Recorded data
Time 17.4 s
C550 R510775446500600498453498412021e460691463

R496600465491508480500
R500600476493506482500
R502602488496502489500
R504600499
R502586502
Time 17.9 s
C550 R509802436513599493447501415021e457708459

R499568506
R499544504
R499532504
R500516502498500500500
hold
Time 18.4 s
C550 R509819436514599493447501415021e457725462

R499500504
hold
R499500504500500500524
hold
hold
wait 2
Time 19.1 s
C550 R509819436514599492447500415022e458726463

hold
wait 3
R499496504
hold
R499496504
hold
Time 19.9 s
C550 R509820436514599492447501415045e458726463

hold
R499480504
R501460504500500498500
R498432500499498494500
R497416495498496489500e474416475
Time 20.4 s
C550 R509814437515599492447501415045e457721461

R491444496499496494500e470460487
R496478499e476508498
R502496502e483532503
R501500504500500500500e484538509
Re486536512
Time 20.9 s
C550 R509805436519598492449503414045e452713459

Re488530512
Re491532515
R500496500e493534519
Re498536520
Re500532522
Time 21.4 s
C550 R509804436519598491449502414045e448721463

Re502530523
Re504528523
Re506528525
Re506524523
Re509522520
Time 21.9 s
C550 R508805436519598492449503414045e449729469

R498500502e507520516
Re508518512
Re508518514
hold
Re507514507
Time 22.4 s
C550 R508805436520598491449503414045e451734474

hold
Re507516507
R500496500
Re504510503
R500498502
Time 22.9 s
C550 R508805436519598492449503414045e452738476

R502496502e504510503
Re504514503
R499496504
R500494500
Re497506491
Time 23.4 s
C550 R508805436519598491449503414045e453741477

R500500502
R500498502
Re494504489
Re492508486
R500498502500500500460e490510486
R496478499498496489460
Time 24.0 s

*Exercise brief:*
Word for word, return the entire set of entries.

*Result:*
Time 17.4 s
C550 R510775446500600498453498412021e460691463

R496600465491508480500
R500600476493506482500
R502602488496502489500
R504600499
R502586502
Time 17.9 s
C550 R509802436513599493447501415021e457708459

R499568506
R499544504
R499532504
R500516502498500500500
hold
Time 18.4 s
C550 R509819436514599493447501415021e457725462

R499500504
hold
R499500504500500500524
hold
hold
wait 2
Time 19.1 s
C550 R509819436514599492447500415022e458726463

hold
wait 3
R499496504
hold
R499496504
hold
Time 19.9 s
C550 R509820436514599492447501415045e458726463

hold
R499480504
R501460504500500498500
R498432500499498494500
R497416495498496489500e474416475
Time 20.4 s
C550 R509814437515599492447501415045e457721461

R491444496499496494500e470460487
R496478499e476508498
R502496502e483532503
R501500504500500500500e484538509
Re486536512
Time 20.9 s
C550 R509805436519598492449503414045e452713459

Re488530512
Re491532515
R500496500e493534519
Re498536520
Re500532522
Time 21.4 s
C550 R509804436519598491449502414045e448721463

Re502530523
Re504528523
Re506528525
Re506524523
Re509522520
Time 21.9 s
C550 R508805436519598492449503414045e449729469

R498500502e507520516
Re508518512
Re508518514
hold
Re507514507
Time 22.4 s
C550 R508805436520598491449503414045e451734474

hold
Re507516507
R500496500
Re504510503
R500498502
Time 22.9 s
C550 R508805436519598492449503414045e452738476

R502496502e504510503
Re504514503
R499496504
R500494500
Re497506491
Time 23.4 s
C550 R508805436519598491449503414045e453741477

R500500502
R500498502
Re494504489
Re492508486
R500498502500500500460e490510486
R496478499498496489460
Time 24.0 s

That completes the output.